Conversely, if the voltage at the base of transistor 48 is higher than the voltage at the base of transistor 50, indicating a positive offset current, the current in transistor 50 will increase, which will raise the voltage on the base of transistor 40. This increases the current in transistor 40, which reduces the current through resistors 32 and 34, dropping the voltage at pin 45 of the TA1316AN 18. The 11 K ohm resistor 26 advantageously adds an offset in the total current so that transistor 40 is always active over the total range of offset currents from the CRT driver ICs.
In an AKB system it is desirable to limit the voltage at the measurement point that results from high cathode currents that can occur during active video, since the cathode current always flows in the system, including negative first derivative currents resulting from discharging the parasitic cathode capacitances. This limiting of the measurement point voltage is advantageously accomplished in this system by passing the current through resistor 32 as well as resistor 34. As the sum of the cathode currents increases, the drop across these two resistors will eventually saturate transistor 30, the collector of which is connected to the node labeled “I_KFROM KINE SOCKETS” by a resistor 28. The voltage drop across the resistors 32 and 34 limits the voltage on pin 45 of the TA1316AN 18 to approximately 4 volts, and eliminates the need for a Zener diode or PNP emitter follower to clip the measurement voltage during active scan. A capacitor 36 is connected from integrated circuit 18 pin 45 to ground to filter any residual video rate signals at pin 45.
Development of the circuit resulted in several advantageous circuit component configurations and value selections that were not apparent in the initial design stage. The original value of resistor 44 was 5.6 K ohms. This value was reduced to 2.7 K ohms to improve the transient response of the clamp. Resistor 32 was originally 1 K ohm, but this value made the saturated collector voltage of transistor 30 too high and somewhat unpredictable. A value of 39 K ohm for resistor 32 provides a lower, more stable saturated collector voltage.
The Zener diode 38 was not originally in the system, but was added when it became apparent that the negative currents associated with the crosshatch pattern (discharging the parasitic cathode capacitances) caused the voltage at pin 45 of the TA1316AN 18 to try to go below ground. However, the base to collector junction of transistor 40 became forward biased before the voltage could get to ground via a resistor 42. This would start discharging capacitor 56 and cause the displayed picture to go green because of dynamic range limitation of the AKB measurement system. During active scan with a 100 IRE crosshatch pattern, the lower voltage at the base of transistor 40 would decrease its collector current, which resulted in higher current in resistor 34, thus raising the voltage at pin 45 of the TA1316AN 18. The clamp was not fast enough to restore the charge on the capacitor, and the voltage remained below the normal equilibrium point. With this condition, the green AKB pulse would start to go beyond the linear range of the AKB detector, and the system would increase the green video's bias level to compensate. This caused the green shift observed. With a Zener diode 38 installed, the collector of transistor 40 is advantageously always at or above 2.2V. This is sufficiently high to keep the base collector junction from becoming forward biased. It also advantageously allows the integrated circuit 18 pin 45 voltage to operate at the desired 2 volts DC since the level at pin 45 of the TA1316AN resulting from a voltage at the collector of transistor 40 of 2.2 volts is 0.9V. This means that the Zener is advantageously off when the AKB current measurement is made.
While the invention may be susceptible to various modifications and alternative forms, specific embodiments have been shown by way of example in the drawings and will be described in detail herein. However, it should be understood that the invention is not intended to be limited to the particular forms disclosed. Rather, the invention is to cover all modifications, equivalents and alternatives falling within the spirit and scope of the invention as defined by the following appended claims.

Claims

1. A current reduction circuit that reduces offset current from at least one driver circuit, the current reduction circuit comprising:

circuitry that measures the offset current and produces a measurement current; and

circuitry that receives the measurement current and responds by maintaining an auto kine bias measurement voltage within a predetermined range.

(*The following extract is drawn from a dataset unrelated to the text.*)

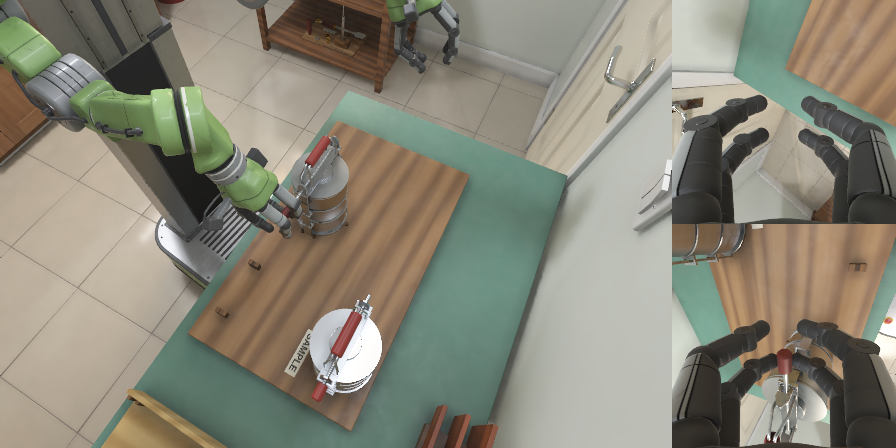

2. The current reduction circuit set forth in claim 1, wherein the at least one driver circuit comprises three cathode ray tube (CRT) driver circuits, each of the CRT driver circuits corresponding to a color beam in a CRT display device.

3. The current reduction circuit set forth in claim 2, wherein each of the CRT driver circuits comprises a Philips TDA6120 CRT drive integrated circuit.

4. The current reduction circuit set forth in claim 1, wherein the auto kine bias measurement voltage is provided to a Toshiba TA1316AN integrated circuit.

5. The current reduction circuit set forth in claim 4, wherein the auto kine bias measurement voltage corresponds to an offset current that is within the dynamic range that may be processed by the Toshiba TA1316AN integrated circuit.

6. The current reduction circuit set forth in claim 1, wherein the predetermined range is between about −0.5 volts and 3.0 volts.

7. The current reduction circuit set forth in claim 1, wherein the circuitry that measures the offset current comprises a circuit that generates a reference voltage that is compared to a signal corresponding to the offset current to generate the measurement current.

8. The current reduction circuit set forth in claim 1, wherein the current reduction circuit comprises a portion of a television.

9. The current reduction circuit set forth in claim 1, wherein the offset current has a maximum range of about +/−90 microamperes.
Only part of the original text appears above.